И он крикнул негритенку, который ждал наших распоряжений:
— Ко мне домой, Али!
— Слушаюсь, мусси, — ответил Али и понесся стрелой с моим чемоданом на плече, шлепая черными пятками по пыльной дороге.
Тремулен взял меня под руку и повел к себе. Сперва он расспрашивал меня о путешествии, о впечатлениях и, видя мой восторг, казалось, чувствовал ко мне еще большее расположение.
Он жил в старом мавританском доме с внутренним двориком, без окон на улицу; над домом простиралась плоская крыша, возвышавшаяся над крышами соседних домов, над заливом и лесами, над горами и морем.
Я воскликнул:
— Ах, как мне здесь нравится: в таком доме весь Восток проникает прямо в сердце! Боже! Какой ты счастливый, что живешь здесь! Какие ночи ты проводишь, должно быть, на этой крыше! Ты там и спишь?
— Да, все лето. Мы поднимемся туда вечером. Ты любишь рыбную ловлю?
— Какую?
— Рыбную ловлю с факелами.
— Еще бы, обожаю.
— Ну вот, мы и отправимся после обеда. А затем вернемся домой и отведаем шербета на крыше.
После того как я принял ванну, он повел меня осматривать восхитительный кабильский город, настоящий водопад белых строений, низвергавшийся к морю; домой мы вернулись уже под вечер и после превосходного обеда спустились к набережной.
Уже ничего не было видно, кроме уличных фонарей и звезд, крупных, лучистых, мерцающих звезд африканского неба.
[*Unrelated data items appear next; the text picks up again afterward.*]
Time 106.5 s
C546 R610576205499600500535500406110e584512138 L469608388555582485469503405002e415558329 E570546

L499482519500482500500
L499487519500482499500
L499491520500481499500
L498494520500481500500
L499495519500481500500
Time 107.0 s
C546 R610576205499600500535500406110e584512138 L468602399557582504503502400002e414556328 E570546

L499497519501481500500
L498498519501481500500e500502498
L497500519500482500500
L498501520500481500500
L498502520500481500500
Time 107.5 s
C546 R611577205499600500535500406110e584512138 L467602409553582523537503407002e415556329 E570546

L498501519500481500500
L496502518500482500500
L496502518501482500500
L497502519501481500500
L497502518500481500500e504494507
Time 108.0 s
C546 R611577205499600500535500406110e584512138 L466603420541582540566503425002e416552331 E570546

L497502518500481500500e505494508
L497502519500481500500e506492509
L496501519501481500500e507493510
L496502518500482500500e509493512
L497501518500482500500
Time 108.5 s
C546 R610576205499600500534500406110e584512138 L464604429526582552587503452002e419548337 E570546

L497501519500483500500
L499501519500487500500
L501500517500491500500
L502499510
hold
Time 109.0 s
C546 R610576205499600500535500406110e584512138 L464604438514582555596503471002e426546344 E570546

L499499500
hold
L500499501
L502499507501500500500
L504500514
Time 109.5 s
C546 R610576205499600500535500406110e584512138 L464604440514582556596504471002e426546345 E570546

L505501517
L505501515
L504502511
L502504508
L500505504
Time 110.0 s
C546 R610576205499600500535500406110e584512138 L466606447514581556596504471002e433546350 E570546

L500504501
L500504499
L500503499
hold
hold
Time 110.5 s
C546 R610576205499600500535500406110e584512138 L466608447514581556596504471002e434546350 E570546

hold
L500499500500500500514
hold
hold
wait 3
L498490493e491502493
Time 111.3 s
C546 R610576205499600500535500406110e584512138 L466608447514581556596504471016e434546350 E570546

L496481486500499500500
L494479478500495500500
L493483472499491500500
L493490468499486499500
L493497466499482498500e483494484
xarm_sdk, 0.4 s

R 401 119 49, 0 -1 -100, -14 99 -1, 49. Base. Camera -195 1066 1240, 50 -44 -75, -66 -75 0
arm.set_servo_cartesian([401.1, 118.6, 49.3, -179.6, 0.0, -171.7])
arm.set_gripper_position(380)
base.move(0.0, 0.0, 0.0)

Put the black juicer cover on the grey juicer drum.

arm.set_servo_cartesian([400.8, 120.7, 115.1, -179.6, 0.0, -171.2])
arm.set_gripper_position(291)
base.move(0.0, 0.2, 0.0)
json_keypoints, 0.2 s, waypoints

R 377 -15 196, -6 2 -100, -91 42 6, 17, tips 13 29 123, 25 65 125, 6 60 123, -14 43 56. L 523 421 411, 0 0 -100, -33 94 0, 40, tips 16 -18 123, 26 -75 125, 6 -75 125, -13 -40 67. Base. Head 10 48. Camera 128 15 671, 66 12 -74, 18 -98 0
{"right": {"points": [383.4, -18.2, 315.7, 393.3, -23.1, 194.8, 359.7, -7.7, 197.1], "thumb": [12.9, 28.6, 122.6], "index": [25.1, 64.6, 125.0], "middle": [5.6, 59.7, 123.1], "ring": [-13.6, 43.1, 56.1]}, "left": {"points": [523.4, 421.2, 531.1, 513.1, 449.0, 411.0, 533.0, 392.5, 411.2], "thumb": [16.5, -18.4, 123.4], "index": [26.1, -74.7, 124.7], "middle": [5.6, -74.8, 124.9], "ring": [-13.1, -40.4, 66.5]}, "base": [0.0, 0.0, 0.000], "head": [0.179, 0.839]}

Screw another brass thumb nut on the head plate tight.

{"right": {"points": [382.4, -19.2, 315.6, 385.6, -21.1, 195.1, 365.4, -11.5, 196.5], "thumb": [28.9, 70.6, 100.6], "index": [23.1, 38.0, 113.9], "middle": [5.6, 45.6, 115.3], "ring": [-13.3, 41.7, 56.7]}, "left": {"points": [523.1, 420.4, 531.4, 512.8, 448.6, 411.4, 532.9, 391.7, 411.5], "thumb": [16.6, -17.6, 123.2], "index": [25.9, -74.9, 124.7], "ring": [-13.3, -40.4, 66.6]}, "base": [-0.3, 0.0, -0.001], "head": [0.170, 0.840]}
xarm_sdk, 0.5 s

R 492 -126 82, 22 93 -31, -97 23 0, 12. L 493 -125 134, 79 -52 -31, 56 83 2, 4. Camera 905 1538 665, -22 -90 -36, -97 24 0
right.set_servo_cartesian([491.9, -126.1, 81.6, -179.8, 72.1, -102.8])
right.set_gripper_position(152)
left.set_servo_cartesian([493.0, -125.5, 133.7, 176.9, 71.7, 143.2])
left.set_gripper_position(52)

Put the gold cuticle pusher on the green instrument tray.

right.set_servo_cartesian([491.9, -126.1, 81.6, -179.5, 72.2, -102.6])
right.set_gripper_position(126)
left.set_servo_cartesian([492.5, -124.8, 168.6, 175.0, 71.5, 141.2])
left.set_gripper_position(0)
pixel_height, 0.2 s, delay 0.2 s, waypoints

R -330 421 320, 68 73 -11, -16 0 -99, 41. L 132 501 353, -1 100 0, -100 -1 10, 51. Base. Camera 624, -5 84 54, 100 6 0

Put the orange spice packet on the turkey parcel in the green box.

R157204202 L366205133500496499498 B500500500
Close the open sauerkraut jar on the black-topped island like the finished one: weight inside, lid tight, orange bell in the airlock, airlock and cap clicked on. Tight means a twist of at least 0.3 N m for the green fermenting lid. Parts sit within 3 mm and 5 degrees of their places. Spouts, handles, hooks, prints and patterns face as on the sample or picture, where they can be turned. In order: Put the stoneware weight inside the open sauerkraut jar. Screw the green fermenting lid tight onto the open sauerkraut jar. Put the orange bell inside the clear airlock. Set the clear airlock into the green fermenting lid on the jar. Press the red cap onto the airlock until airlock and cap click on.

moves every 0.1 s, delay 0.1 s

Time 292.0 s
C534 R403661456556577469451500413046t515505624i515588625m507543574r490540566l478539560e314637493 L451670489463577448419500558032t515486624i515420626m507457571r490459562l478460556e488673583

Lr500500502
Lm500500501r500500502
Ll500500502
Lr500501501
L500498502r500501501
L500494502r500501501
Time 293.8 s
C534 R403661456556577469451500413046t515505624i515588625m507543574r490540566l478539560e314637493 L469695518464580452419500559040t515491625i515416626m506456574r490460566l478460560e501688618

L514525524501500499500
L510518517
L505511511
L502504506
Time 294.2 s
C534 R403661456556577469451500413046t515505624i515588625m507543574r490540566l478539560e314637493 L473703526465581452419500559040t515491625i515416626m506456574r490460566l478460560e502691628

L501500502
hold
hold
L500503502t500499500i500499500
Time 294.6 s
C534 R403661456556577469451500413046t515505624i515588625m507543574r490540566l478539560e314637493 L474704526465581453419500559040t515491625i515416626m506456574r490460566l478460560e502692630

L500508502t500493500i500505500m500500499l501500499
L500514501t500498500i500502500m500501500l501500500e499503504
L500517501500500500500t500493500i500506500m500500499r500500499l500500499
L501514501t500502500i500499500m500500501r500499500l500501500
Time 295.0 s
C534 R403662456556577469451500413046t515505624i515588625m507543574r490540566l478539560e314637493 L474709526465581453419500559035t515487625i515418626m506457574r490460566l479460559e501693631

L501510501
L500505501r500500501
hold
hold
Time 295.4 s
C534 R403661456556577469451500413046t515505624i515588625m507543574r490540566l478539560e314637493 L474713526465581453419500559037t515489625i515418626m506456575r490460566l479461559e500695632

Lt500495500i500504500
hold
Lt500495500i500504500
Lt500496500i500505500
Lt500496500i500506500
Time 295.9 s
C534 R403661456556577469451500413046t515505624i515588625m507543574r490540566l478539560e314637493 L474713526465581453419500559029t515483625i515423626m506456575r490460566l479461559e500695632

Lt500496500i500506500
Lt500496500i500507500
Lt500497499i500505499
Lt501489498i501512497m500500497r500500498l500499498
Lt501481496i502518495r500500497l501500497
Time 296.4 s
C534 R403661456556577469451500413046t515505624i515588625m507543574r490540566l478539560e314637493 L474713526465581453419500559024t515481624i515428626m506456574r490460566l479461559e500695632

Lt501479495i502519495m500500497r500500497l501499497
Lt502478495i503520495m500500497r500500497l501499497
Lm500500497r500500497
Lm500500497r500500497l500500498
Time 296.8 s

В гавани нас ожидала лодка. Едва мы вошли в нее, какой-то человек, лица которого, я не мог различить, принялся грести, а мой приятель начал приготовлять хворост для костра, чтобы разжечь его, когда придет время. Он сказал мне:
— Знаешь, я сам бью острогой. Никто не владеет ею лучше меня.
— Поздравляю.
Мы обогнули что-то вроде дамбы и очутились в небольшой бухте, окруженной высокими утесами, их тени казались башнями, воздвигнутыми в воде; вдруг я заметил, что море светится. Весла, медленно и равномерно рассекавшие воду, зажигали в ней при каждом ударе странное зыбкое сияние, которое долго еще тянулось вслед за нами мерцающей полосой, постепенно потухая. Нагнувшись, я разглядывал эти струи бледного света, дробившиеся от ударов весла, это загадочное морское пламя, холодное пламя, загоравшееся от колебания воды и угасавшее, едва волна успокаивалась. Мы углублялись во тьму все трое, скользя по светящейся глади.
Куда мы плыли? Я не видел своих соседей, не видел ничего, кроме этой мерцающей зыби и водяных блесток, отбрасываемых веслами. Было душно, очень душно. Мрак дышал жаром, словно гигантская печь, и сердце мое тревожно замирало в этой таинственной лодке с двумя спутниками, бесшумно скользившей по воде.
Вдалеке выли собаки, тощие арабские собаки, с рыжей шерстью, острыми мордами и горящими глазами, как воют они каждую ночь в этой необъятной стране, от морских берегов до глубины пустыни, где раскидывают шатры бродячие племена. Собакам вторили лисицы, шакалы, гиены и, верно, где-нибудь неподалеку рычал в ущельях Атласа одинокий лев.